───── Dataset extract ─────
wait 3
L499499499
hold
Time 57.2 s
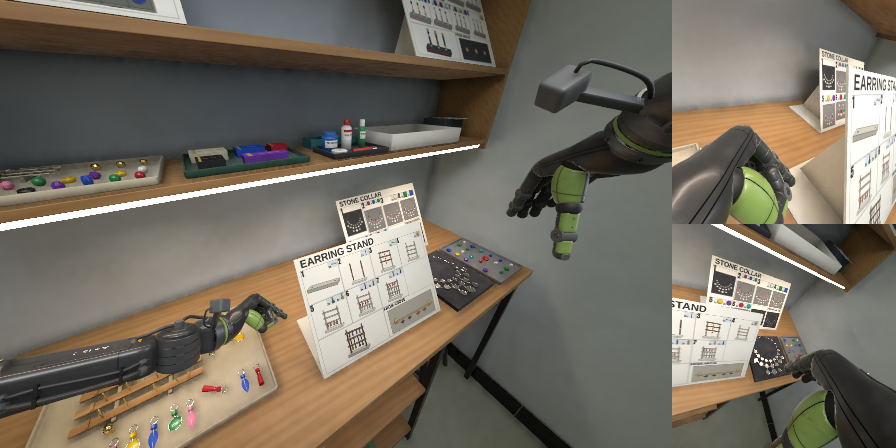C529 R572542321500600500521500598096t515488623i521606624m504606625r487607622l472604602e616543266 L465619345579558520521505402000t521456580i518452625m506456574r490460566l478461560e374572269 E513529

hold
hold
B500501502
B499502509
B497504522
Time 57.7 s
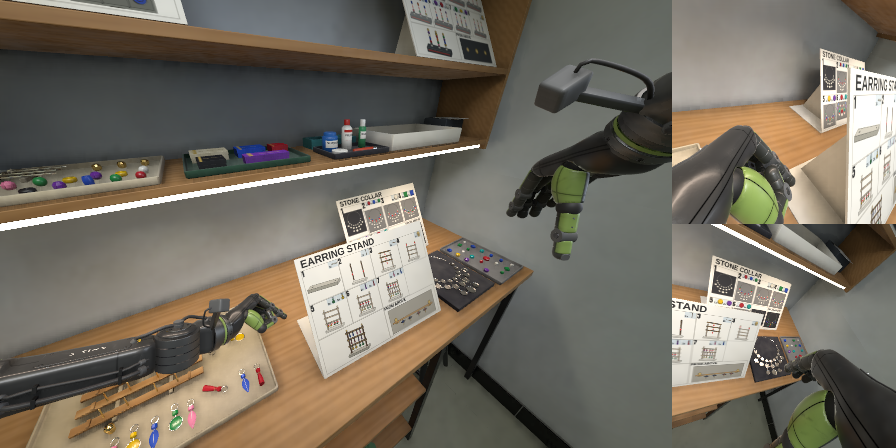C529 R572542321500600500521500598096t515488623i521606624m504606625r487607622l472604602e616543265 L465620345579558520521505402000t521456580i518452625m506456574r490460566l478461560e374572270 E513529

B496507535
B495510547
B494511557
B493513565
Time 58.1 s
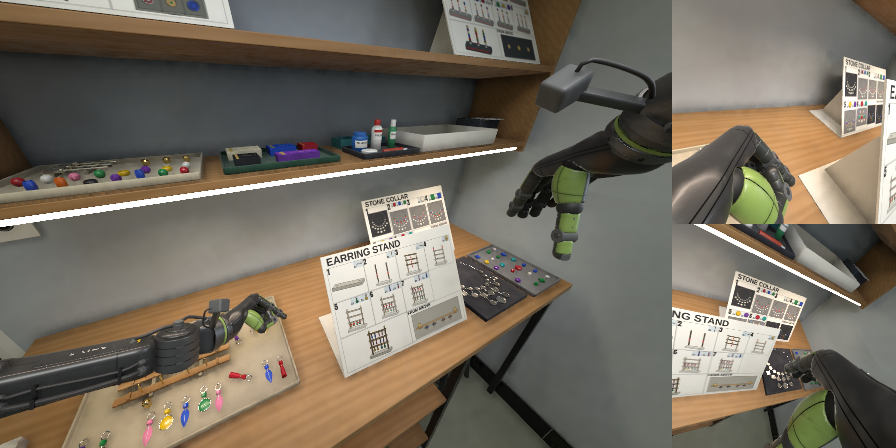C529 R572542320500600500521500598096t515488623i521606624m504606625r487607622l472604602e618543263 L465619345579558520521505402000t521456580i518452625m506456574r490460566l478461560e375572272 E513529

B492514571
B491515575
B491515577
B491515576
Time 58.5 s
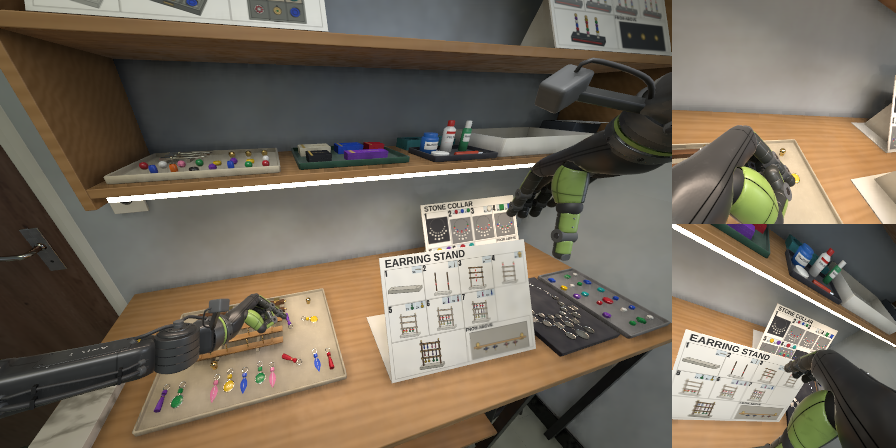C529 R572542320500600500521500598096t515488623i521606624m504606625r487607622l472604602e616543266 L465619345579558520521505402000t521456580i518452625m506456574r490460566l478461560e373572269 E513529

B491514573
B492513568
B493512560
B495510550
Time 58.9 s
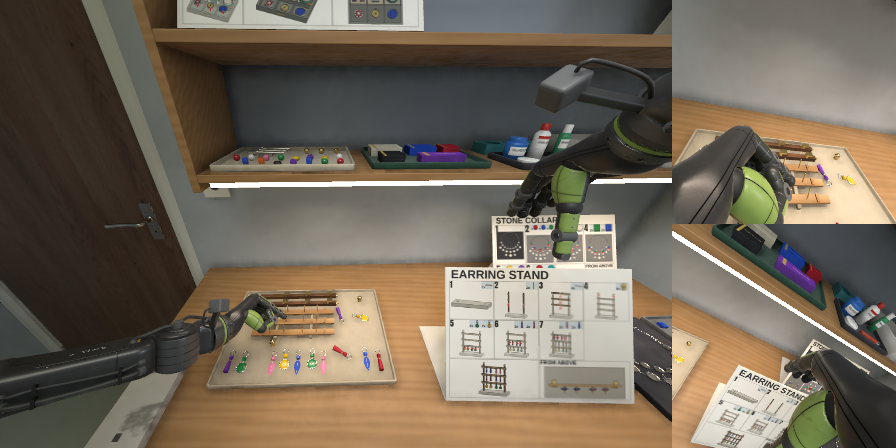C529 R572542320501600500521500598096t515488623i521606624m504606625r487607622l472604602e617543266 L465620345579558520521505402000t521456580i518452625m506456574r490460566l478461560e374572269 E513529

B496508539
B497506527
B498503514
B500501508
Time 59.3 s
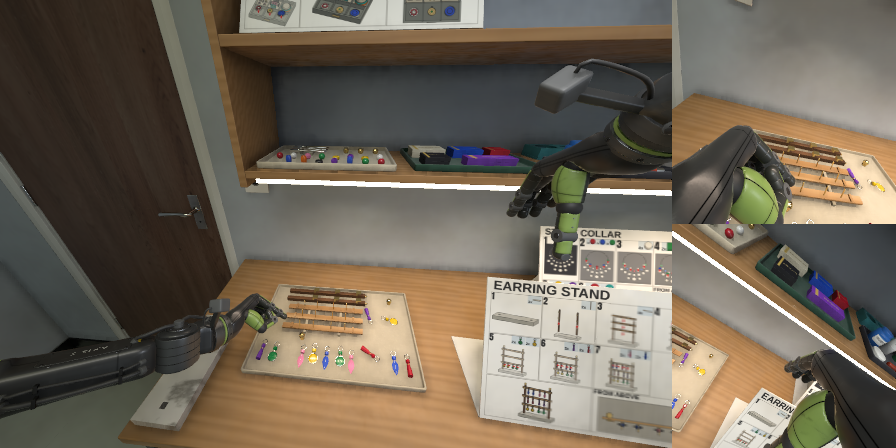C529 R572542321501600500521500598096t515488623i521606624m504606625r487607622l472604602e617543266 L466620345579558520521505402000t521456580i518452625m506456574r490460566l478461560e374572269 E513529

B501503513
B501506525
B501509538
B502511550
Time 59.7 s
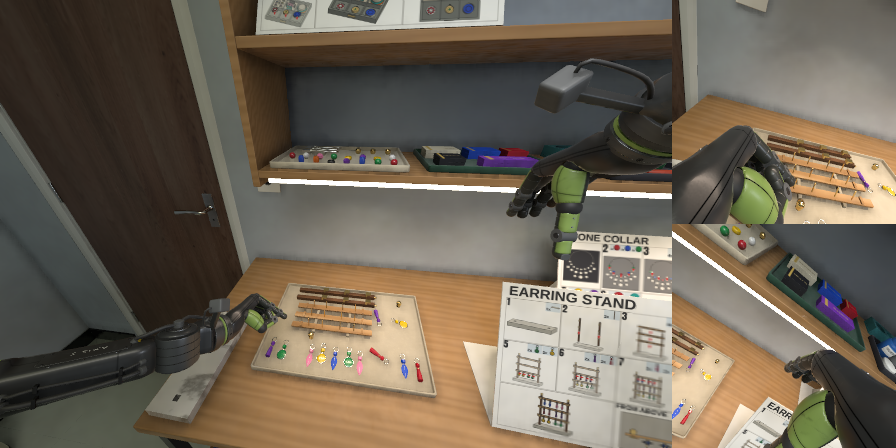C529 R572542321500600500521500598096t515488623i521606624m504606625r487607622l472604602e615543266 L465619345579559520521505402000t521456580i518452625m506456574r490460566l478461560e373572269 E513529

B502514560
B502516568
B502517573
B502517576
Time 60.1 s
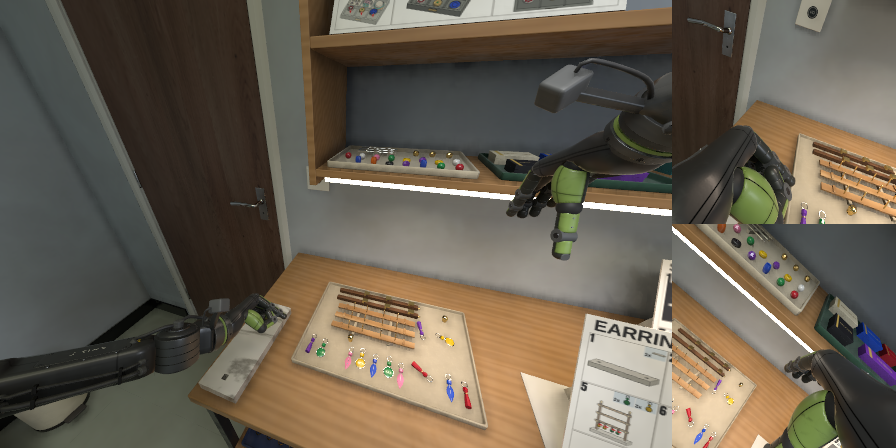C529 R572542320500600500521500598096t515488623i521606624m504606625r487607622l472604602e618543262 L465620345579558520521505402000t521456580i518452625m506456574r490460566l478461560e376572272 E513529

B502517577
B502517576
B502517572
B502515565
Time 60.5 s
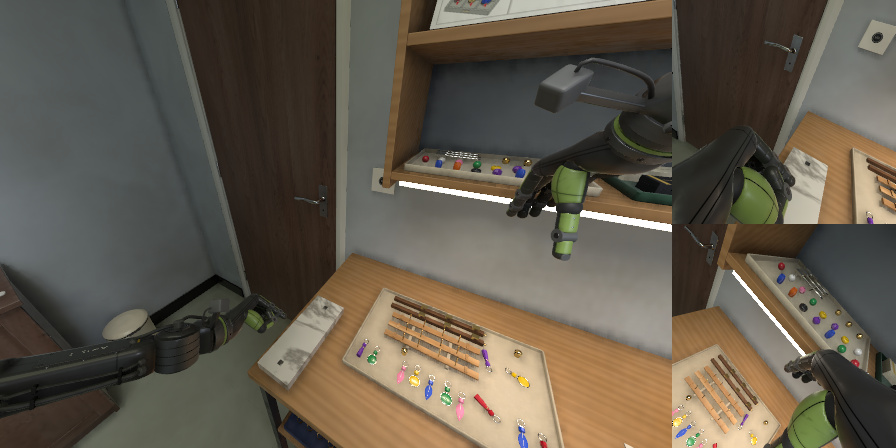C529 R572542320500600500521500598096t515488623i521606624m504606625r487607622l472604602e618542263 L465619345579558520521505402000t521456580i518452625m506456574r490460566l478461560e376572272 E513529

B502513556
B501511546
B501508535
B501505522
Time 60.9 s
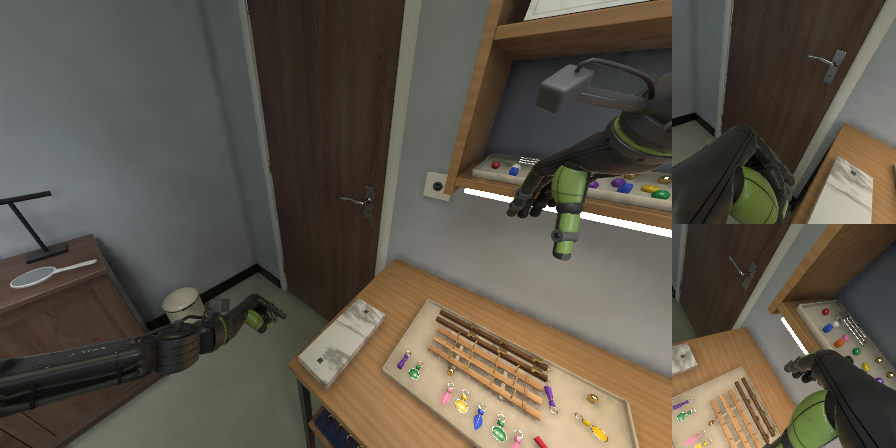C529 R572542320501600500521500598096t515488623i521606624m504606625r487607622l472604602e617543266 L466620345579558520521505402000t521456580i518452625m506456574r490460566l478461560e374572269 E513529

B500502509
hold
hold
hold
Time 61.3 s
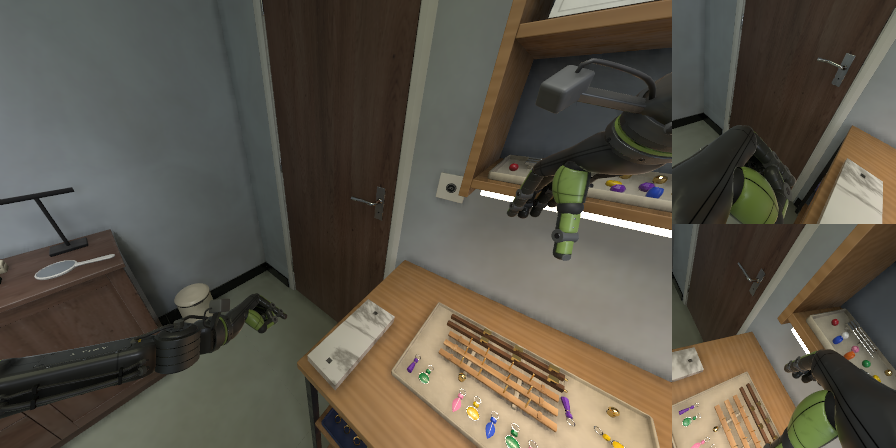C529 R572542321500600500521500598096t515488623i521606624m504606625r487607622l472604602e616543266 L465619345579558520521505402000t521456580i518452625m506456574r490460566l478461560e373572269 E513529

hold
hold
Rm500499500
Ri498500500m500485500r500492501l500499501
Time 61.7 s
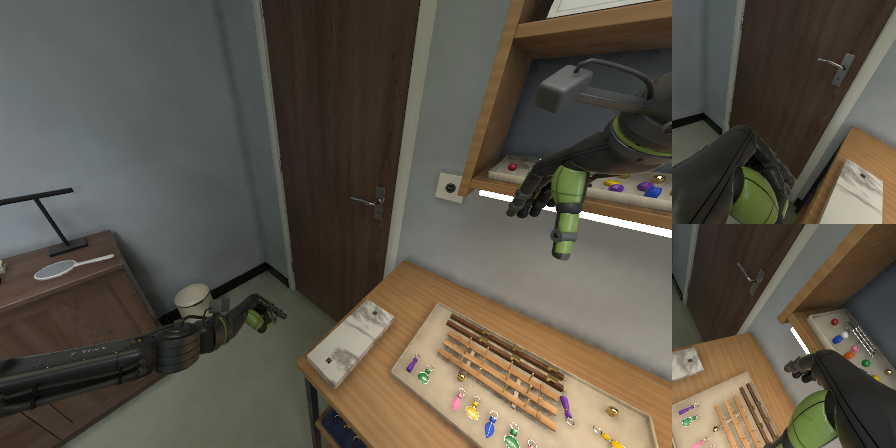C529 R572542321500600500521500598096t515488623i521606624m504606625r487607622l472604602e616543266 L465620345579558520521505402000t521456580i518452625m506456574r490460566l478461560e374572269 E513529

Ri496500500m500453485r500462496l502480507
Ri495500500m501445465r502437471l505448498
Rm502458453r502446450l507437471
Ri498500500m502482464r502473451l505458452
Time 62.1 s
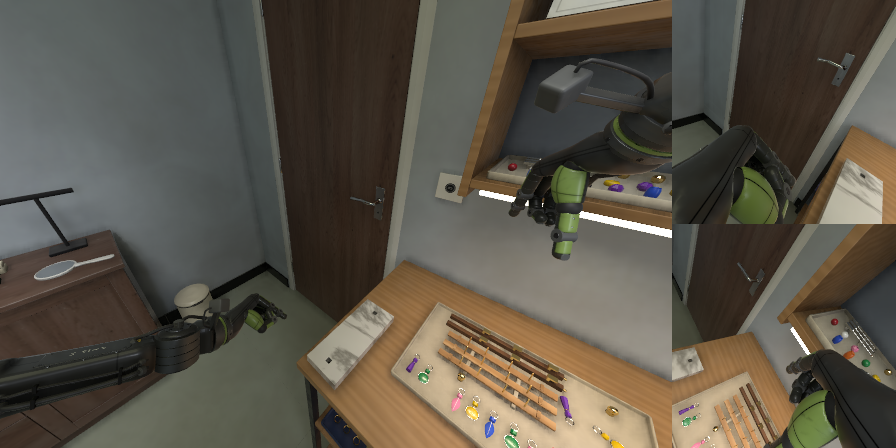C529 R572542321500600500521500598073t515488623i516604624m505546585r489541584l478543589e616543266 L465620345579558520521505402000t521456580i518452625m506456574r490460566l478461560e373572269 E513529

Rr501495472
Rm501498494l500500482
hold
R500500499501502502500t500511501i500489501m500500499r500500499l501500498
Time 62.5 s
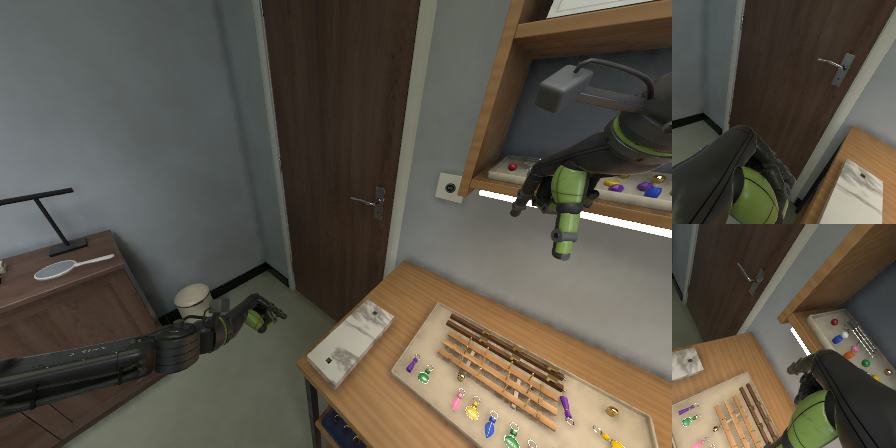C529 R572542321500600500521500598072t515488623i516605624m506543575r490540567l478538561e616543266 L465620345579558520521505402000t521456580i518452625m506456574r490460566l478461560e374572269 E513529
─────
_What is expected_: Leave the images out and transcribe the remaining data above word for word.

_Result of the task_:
wait 3
L499499499
hold
Time 57.2 s
C529 R572542321500600500521500598096t515488623i521606624m504606625r487607622l472604602e616543266 L465619345579558520521505402000t521456580i518452625m506456574r490460566l478461560e374572269 E513529

hold
hold
B500501502
B499502509
B497504522
Time 57.7 s
C529 R572542321500600500521500598096t515488623i521606624m504606625r487607622l472604602e616543265 L465620345579558520521505402000t521456580i518452625m506456574r490460566l478461560e374572270 E513529

B496507535
B495510547
B494511557
B493513565
Time 58.1 s
C529 R572542320500600500521500598096t515488623i521606624m504606625r487607622l472604602e618543263 L465619345579558520521505402000t521456580i518452625m506456574r490460566l478461560e375572272 E513529

B492514571
B491515575
B491515577
B491515576
Time 58.5 s
C529 R572542320500600500521500598096t515488623i521606624m504606625r487607622l472604602e616543266 L465619345579558520521505402000t521456580i518452625m506456574r490460566l478461560e373572269 E513529

B491514573
B492513568
B493512560
B495510550
Time 58.9 s
C529 R572542320501600500521500598096t515488623i521606624m504606625r487607622l472604602e617543266 L465620345579558520521505402000t521456580i518452625m506456574r490460566l478461560e374572269 E513529

B496508539
B497506527
B498503514
B500501508
Time 59.3 s
C529 R572542321501600500521500598096t515488623i521606624m504606625r487607622l472604602e617543266 L466620345579558520521505402000t521456580i518452625m506456574r490460566l478461560e374572269 E513529

B501503513
B501506525
B501509538
B502511550
Time 59.7 s
C529 R572542321500600500521500598096t515488623i521606624m504606625r487607622l472604602e615543266 L465619345579559520521505402000t521456580i518452625m506456574r490460566l478461560e373572269 E513529

B502514560
B502516568
B502517573
B502517576
Time 60.1 s
C529 R572542320500600500521500598096t515488623i521606624m504606625r487607622l472604602e618543262 L465620345579558520521505402000t521456580i518452625m506456574r490460566l478461560e376572272 E513529

B502517577
B502517576
B502517572
B502515565
Time 60.5 s
C529 R572542320500600500521500598096t515488623i521606624m504606625r487607622l472604602e618542263 L465619345579558520521505402000t521456580i518452625m506456574r490460566l478461560e376572272 E513529

B502513556
B501511546
B501508535
B501505522
Time 60.9 s
C529 R572542320501600500521500598096t515488623i521606624m504606625r487607622l472604602e617543266 L466620345579558520521505402000t521456580i518452625m506456574r490460566l478461560e374572269 E513529

B500502509
hold
hold
hold
Time 61.3 s
C529 R572542321500600500521500598096t515488623i521606624m504606625r487607622l472604602e616543266 L465619345579558520521505402000t521456580i518452625m506456574r490460566l478461560e373572269 E513529

hold
hold
Rm500499500
Ri498500500m500485500r500492501l500499501
Time 61.7 s
C529 R572542321500600500521500598096t515488623i521606624m504606625r487607622l472604602e616543266 L465620345579558520521505402000t521456580i518452625m506456574r490460566l478461560e374572269 E513529

Ri496500500m500453485r500462496l502480507
Ri495500500m501445465r502437471l505448498
Rm502458453r502446450l507437471
Ri498500500m502482464r502473451l505458452
Time 62.1 s
C529 R572542321500600500521500598073t515488623i516604624m505546585r489541584l478543589e616543266 L465620345579558520521505402000t521456580i518452625m506456574r490460566l478461560e373572269 E513529

Rr501495472
Rm501498494l500500482
hold
R500500499501502502500t500511501i500489501m500500499r500500499l501500498
Time 62.5 s
C529 R572542321500600500521500598072t515488623i516605624m506543575r490540567l478538561e616543266 L465620345579558520521505402000t521456580i518452625m506456574r490460566l478461560e374572269 E513529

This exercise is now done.